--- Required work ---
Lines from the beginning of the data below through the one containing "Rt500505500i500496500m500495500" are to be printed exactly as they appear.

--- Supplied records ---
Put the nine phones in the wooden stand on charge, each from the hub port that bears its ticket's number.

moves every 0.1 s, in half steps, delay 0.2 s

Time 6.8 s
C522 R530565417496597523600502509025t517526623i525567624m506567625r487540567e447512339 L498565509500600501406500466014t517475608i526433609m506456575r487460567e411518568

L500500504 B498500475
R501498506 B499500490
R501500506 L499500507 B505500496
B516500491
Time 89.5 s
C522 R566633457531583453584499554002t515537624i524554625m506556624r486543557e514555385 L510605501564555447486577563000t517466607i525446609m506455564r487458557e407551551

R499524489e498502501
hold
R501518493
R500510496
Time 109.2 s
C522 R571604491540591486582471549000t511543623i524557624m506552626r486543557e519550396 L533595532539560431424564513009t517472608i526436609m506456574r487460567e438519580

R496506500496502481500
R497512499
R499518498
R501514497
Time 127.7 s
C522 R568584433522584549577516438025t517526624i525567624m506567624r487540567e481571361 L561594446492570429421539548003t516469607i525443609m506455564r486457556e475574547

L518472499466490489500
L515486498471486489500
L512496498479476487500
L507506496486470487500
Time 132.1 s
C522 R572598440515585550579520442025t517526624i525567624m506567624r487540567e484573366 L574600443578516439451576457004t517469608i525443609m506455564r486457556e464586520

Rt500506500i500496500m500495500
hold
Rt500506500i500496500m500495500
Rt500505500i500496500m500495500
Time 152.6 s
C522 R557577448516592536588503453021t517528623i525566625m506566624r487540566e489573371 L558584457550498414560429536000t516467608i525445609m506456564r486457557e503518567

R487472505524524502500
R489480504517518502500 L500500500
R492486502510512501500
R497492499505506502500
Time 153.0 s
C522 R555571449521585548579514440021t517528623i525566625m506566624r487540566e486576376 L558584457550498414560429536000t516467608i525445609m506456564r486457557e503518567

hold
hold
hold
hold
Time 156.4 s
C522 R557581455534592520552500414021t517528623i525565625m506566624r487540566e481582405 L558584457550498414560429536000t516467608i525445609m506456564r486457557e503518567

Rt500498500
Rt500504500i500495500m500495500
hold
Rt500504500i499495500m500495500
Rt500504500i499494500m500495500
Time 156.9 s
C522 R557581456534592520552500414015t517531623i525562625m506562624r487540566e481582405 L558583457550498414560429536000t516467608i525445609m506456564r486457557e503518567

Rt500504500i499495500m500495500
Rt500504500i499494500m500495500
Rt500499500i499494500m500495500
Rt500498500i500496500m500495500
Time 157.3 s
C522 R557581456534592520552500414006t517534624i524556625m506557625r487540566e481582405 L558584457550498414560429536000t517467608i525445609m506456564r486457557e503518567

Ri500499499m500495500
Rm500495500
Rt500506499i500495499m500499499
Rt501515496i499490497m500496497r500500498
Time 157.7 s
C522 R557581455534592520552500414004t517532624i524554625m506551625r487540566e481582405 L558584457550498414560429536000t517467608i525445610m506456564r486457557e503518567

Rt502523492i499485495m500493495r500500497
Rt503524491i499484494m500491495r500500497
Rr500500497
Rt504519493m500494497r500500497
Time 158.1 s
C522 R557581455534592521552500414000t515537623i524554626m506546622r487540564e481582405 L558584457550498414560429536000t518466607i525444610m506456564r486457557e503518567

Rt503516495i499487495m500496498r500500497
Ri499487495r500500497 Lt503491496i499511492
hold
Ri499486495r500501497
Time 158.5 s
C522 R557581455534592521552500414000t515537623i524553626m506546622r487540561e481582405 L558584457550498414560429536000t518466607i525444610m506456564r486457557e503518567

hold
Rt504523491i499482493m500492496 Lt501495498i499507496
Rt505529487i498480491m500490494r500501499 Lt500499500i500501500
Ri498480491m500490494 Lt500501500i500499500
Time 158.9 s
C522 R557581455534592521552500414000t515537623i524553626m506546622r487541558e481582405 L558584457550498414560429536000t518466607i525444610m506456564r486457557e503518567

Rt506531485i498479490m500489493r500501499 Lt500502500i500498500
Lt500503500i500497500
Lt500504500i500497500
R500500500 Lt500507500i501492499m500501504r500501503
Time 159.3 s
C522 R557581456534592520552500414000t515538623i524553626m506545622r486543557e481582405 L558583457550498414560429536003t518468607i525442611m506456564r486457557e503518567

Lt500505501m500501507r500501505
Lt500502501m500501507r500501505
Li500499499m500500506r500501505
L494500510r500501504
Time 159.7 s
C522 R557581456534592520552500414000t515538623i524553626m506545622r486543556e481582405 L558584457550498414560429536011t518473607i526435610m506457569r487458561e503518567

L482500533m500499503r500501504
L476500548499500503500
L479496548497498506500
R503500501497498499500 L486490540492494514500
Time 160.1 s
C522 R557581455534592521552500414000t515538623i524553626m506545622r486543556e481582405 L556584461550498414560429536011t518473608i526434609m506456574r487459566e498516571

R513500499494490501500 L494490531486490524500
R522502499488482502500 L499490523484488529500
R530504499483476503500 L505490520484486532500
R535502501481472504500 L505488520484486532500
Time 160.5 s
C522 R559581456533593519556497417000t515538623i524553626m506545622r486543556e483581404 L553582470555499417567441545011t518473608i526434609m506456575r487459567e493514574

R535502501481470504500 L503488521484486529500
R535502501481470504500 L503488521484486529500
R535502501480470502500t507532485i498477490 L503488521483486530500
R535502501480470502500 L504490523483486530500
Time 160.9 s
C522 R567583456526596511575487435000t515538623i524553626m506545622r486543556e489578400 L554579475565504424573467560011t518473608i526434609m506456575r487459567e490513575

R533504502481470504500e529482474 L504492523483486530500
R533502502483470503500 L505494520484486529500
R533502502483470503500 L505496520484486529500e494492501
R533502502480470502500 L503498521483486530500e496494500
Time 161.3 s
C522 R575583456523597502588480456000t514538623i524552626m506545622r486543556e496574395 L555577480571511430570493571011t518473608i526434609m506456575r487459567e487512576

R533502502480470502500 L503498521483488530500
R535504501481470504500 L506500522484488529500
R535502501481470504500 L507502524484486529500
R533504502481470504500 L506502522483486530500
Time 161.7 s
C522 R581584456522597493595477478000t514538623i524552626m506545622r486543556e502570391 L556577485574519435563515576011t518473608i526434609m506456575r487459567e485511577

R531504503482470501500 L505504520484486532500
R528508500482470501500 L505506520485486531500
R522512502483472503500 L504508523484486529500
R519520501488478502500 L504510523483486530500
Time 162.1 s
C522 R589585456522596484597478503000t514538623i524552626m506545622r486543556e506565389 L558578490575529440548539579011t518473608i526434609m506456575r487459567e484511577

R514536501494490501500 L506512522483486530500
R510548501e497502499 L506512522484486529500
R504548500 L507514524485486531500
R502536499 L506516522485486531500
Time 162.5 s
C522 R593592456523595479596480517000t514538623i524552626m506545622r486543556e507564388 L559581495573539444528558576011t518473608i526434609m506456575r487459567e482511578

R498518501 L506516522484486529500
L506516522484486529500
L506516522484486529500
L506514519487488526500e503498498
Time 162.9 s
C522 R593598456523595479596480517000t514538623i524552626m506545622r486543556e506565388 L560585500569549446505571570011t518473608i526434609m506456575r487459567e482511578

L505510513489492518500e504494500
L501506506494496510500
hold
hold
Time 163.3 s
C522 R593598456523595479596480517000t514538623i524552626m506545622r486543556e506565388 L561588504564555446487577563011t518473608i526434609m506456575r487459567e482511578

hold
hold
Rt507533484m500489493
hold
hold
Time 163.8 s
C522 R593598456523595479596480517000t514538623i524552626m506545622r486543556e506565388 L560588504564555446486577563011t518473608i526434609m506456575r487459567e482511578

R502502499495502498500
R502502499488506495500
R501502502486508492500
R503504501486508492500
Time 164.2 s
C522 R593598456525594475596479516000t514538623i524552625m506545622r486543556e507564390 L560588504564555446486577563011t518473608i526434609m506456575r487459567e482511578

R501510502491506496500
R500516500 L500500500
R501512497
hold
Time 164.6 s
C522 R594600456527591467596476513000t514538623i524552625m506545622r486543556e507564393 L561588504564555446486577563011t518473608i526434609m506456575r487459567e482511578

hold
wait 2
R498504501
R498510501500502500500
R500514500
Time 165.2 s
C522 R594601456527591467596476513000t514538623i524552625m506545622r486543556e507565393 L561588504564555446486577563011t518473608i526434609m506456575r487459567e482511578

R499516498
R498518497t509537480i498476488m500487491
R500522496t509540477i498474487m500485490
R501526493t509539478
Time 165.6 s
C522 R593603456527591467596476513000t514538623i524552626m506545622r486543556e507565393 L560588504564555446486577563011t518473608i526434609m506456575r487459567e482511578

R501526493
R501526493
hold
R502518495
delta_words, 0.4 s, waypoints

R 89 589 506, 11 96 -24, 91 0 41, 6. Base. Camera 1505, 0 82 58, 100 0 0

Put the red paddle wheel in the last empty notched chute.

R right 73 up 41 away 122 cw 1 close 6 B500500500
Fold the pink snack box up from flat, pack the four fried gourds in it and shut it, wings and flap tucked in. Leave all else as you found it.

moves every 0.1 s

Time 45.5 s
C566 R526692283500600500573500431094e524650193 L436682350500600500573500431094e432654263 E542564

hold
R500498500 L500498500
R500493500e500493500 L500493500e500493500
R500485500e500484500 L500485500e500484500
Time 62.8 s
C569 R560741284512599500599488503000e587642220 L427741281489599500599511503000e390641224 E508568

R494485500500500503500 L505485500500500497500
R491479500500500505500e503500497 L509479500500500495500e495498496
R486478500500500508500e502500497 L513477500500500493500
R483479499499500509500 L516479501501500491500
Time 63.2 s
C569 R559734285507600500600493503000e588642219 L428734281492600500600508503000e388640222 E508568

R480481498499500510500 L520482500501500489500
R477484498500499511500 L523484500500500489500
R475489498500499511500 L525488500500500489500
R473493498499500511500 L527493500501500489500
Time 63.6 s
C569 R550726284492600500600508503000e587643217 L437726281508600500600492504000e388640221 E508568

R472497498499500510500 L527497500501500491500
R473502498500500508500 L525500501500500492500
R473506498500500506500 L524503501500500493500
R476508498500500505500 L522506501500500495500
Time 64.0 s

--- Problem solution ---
Put the nine phones in the wooden stand on charge, each from the hub port that bears its ticket's number.

moves every 0.1 s, in half steps, delay 0.2 s

Time 6.8 s
C522 R530565417496597523600502509025t517526623i525567624m506567625r487540567e447512339 L498565509500600501406500466014t517475608i526433609m506456575r487460567e411518568

L500500504 B498500475
R501498506 B499500490
R501500506 L499500507 B505500496
B516500491
Time 89.5 s
C522 R566633457531583453584499554002t515537624i524554625m506556624r486543557e514555385 L510605501564555447486577563000t517466607i525446609m506455564r487458557e407551551

R499524489e498502501
hold
R501518493
R500510496
Time 109.2 s
C522 R571604491540591486582471549000t511543623i524557624m506552626r486543557e519550396 L533595532539560431424564513009t517472608i526436609m506456574r487460567e438519580

R496506500496502481500
R497512499
R499518498
R501514497
Time 127.7 s
C522 R568584433522584549577516438025t517526624i525567624m506567624r487540567e481571361 L561594446492570429421539548003t516469607i525443609m506455564r486457556e475574547

L518472499466490489500
L515486498471486489500
L512496498479476487500
L507506496486470487500
Time 132.1 s
C522 R572598440515585550579520442025t517526624i525567624m506567624r487540567e484573366 L574600443578516439451576457004t517469608i525443609m506455564r486457556e464586520

Rt500506500i500496500m500495500
hold
Rt500506500i500496500m500495500
Rt500505500i500496500m500495500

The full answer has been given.